On this page, you will:

  • Understand the cost savings of self-hosting Lightdash (~$50/month vs $2400/month Cloud)
  • Deploy Lightdash to AWS ECS Fargate using Terraform
  • Configure RDS PostgreSQL for Lightdash metadata storage
  • Set up an Application Load Balancer with HTTPS
  • Connect self-hosted Lightdash to GitHub and Snowflake
  • Manage updates, backups, and monitoring

Overview

Self-hosted Lightdash runs on your own infrastructure (AWS, GCP, Azure, or on-premises). It provides the same features as Lightdash Cloud but requires you to manage deployment, updates, and backups.

Why self-host? - Cost savings: ~$50/month (infrastructure) vs $2400/month (Cloud) - Full control: Customise deployment, networking, and security - Data residency: Keep all metadata in your own AWS account - Infrastructure as code: Terraform-managed, version-controlled

Trade-offs: - Requires infrastructure knowledge (ECS, RDS, ALB) - You manage updates and security patches - No vendor support (community support only) - 6-10 hours/month maintenance overhead

This page covers deploying Lightdash to AWS ECS Fargate with RDS PostgreSQL. This is the recommended self-hosted setup for most teams.

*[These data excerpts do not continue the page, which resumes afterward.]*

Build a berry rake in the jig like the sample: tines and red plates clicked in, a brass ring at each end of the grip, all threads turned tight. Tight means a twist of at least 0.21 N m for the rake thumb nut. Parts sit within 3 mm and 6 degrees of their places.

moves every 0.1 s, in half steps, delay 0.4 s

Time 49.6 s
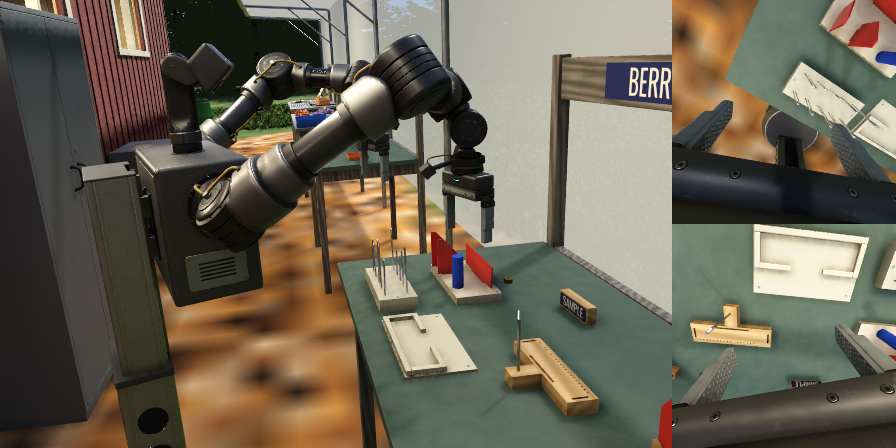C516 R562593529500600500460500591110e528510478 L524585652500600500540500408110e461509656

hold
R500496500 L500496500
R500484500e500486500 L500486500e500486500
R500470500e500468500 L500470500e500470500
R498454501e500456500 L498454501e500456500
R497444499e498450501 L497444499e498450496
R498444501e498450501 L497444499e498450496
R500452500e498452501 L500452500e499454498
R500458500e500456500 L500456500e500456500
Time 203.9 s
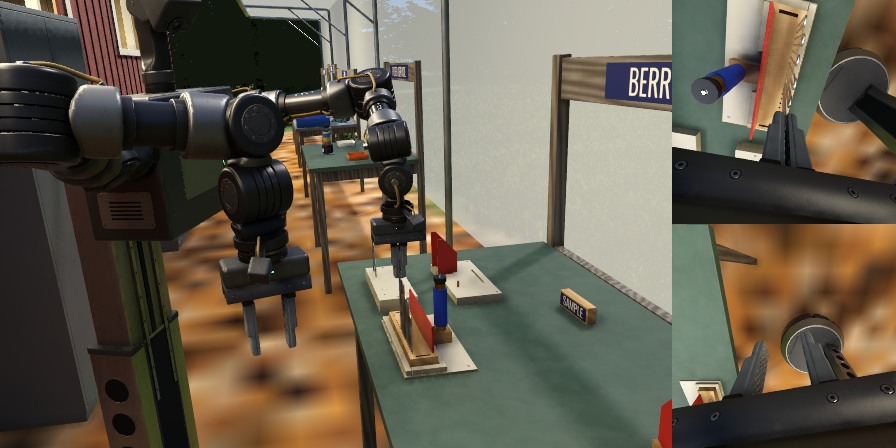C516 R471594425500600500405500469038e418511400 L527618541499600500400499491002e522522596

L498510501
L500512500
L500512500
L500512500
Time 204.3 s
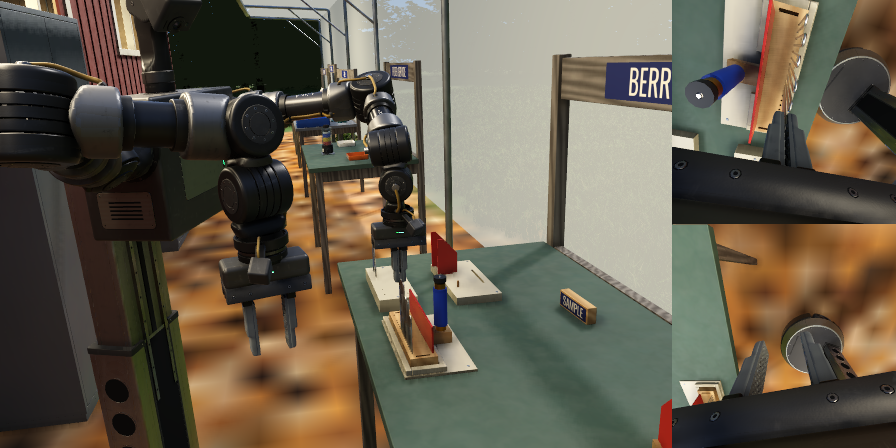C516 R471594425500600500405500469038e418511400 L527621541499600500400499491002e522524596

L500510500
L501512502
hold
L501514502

┌─────────────────────────────────────────────────────────────────────────┐
│                  SELF-HOSTED LIGHTDASH ARCHITECTURE                     │
├─────────────────────────────────────────────────────────────────────────┤
│                                                                         │
│  AWS Infrastructure                                                     │
│  ──────────────────                                                     │
│                                                                         │
│  ┌────────────────────────────────────────────────────────────────┐    │
│  │ Application Load Balancer (ALB)                                │    │
│  │ • HTTPS termination (ACM certificate)                          │    │
│  │ • Health checks                                                │    │
│  │ • Path-based routing                                           │    │
│  └────────────────────────────────────────────────────────────────┘    │
│                             │                                           │
│                             ▼                                           │
│  ┌────────────────────────────────────────────────────────────────┐    │
│  │ ECS Fargate Cluster                                            │    │
│  │ ┌──────────────────┐                                           │    │
│  │ │ Lightdash Server │   (2 vCPUs, 4GB RAM, auto-scaling 1-3)    │    │
│  │ └──────────────────┘                                           │    │
│  └────────────────────────────────────────────────────────────────┘    │
│                             │                                           │
│                             ▼                                           │
│  ┌────────────────────────────────────────────────────────────────┐    │
│  │ RDS PostgreSQL (db.t3.micro)                                   │    │
│  │ • Lightdash metadata (dashboards, users, queries)              │    │
│  │ • Automated backups (7-day retention)                          │    │
│  └────────────────────────────────────────────────────────────────┘    │
│                                                                         │
│  ┌────────────────────────────────────────────────────────────────┐    │
│  │ Secrets Manager                                                │    │
│  │ • Lightdash secret key                                         │    │
│  │ • Snowflake credentials (SVC_LIGHTDASH)                        │    │
│  │ • GitHub token                                                 │    │
│  └────────────────────────────────────────────────────────────────┘    │
│                                                                         │
│  External Dependencies                                                  │
│  ─────────────────────                                                  │
│  • GitHub: dbt-transform repository                                     │
│  • Snowflake: ANALYTICS.REPORTING schema                                │
│                                                                         │
└─────────────────────────────────────────────────────────────────────────┘

Cost Comparison: Self-Hosted vs Cloud

Component Self-Hosted (AWS) Lightdash Cloud
Application hosting ECS Fargate: ~$30/month Included
Database RDS db.t3.micro: ~$15/month Included
Load balancer ALB: ~$20/month Included
Total infrastructure ~$65/month $0
Lightdash subscription $0 (open source) $2400/month
Snowflake compute ~$25/month ~$25/month
Engineering time 6-10 hours/month (setup + maintenance) 1-2 hours/month
Total monthly cost ~$90 + eng time $2425

Break-even: Self-hosting saves ~$2335/month if you have engineering capacity for maintenance.

Prerequisites

Before deploying, ensure you have:

VPC Requirements

Lightdash requires: - Public subnets for the ALB (internet-facing) - Private subnets for ECS tasks and RDS (no direct internet access) - NAT Gateway for ECS tasks to pull Docker images and access GitHub/Snowflake

If you haven't set up a VPC yet, use the default VPC for testing (not recommended for production).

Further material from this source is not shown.